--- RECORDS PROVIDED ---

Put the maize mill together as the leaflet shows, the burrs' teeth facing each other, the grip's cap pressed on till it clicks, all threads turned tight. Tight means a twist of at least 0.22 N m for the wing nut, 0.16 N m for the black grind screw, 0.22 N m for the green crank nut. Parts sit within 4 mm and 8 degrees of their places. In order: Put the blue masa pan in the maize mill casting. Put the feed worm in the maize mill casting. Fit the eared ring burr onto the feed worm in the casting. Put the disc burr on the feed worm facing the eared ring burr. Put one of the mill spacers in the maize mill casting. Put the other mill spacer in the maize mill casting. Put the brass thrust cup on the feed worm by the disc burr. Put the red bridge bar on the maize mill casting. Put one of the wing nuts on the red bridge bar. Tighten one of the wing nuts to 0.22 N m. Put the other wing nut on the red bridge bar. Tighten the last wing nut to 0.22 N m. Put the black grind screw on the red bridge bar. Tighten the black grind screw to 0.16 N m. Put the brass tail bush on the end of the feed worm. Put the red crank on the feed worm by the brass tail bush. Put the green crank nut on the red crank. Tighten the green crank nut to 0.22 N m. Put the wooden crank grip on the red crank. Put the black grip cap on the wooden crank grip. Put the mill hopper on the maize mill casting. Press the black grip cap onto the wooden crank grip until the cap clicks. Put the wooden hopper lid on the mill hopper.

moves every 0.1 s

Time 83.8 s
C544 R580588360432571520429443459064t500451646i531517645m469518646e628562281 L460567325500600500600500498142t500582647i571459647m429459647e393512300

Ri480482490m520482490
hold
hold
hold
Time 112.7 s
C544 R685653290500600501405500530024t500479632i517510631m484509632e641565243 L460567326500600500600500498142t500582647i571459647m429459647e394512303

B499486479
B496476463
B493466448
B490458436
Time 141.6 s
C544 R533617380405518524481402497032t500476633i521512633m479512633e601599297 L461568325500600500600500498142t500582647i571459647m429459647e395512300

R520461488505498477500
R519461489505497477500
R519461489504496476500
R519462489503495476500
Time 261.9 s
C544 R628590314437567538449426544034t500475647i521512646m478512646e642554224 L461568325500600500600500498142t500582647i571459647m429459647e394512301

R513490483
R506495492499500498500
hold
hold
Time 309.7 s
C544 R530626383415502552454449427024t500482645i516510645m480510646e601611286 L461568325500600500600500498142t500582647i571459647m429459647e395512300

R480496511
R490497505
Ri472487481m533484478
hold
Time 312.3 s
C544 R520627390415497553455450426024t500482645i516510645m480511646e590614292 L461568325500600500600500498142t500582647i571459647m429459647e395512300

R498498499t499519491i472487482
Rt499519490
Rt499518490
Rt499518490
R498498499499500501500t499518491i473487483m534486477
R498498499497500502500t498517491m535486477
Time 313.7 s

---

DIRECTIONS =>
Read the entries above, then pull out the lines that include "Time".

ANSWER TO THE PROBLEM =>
Time 83.8 s
Time 112.7 s
Time 141.6 s
Time 261.9 s
Time 309.7 s
Time 312.3 s
Time 313.7 s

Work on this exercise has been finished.